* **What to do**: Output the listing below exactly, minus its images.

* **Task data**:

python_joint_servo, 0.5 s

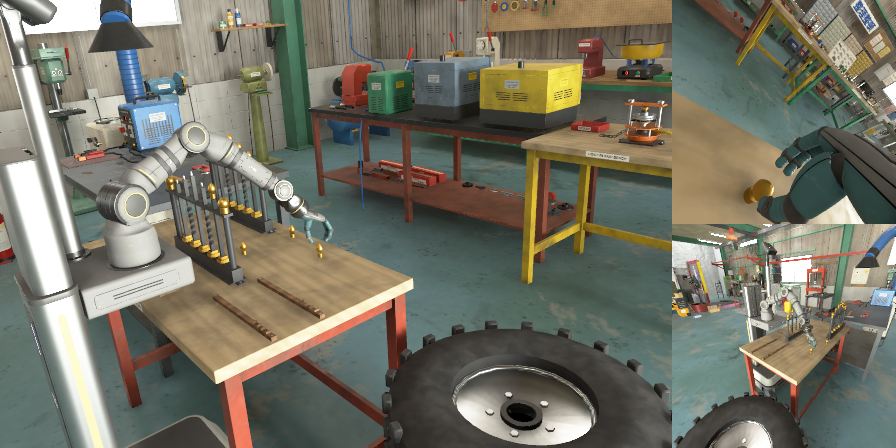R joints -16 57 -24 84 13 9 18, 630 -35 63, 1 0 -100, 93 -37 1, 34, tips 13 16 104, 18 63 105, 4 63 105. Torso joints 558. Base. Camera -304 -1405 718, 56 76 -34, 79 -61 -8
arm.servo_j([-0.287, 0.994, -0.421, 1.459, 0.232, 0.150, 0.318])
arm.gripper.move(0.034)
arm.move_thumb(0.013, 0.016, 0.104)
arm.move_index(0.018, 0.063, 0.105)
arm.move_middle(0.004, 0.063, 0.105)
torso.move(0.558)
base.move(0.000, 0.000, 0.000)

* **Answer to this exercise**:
python_joint_servo, 0.5 s

R joints -16 57 -24 84 13 9 18, 630 -35 63, 1 0 -100, 93 -37 1, 34, tips 13 16 104, 18 63 105, 4 63 105. Torso joints 558. Base. Camera -304 -1405 718, 56 76 -34, 79 -61 -8
arm.servo_j([-0.287, 0.994, -0.421, 1.459, 0.232, 0.150, 0.318])
arm.gripper.move(0.034)
arm.move_thumb(0.013, 0.016, 0.104)
arm.move_index(0.018, 0.063, 0.105)
arm.move_middle(0.004, 0.063, 0.105)
torso.move(0.558)
base.move(0.000, 0.000, 0.000)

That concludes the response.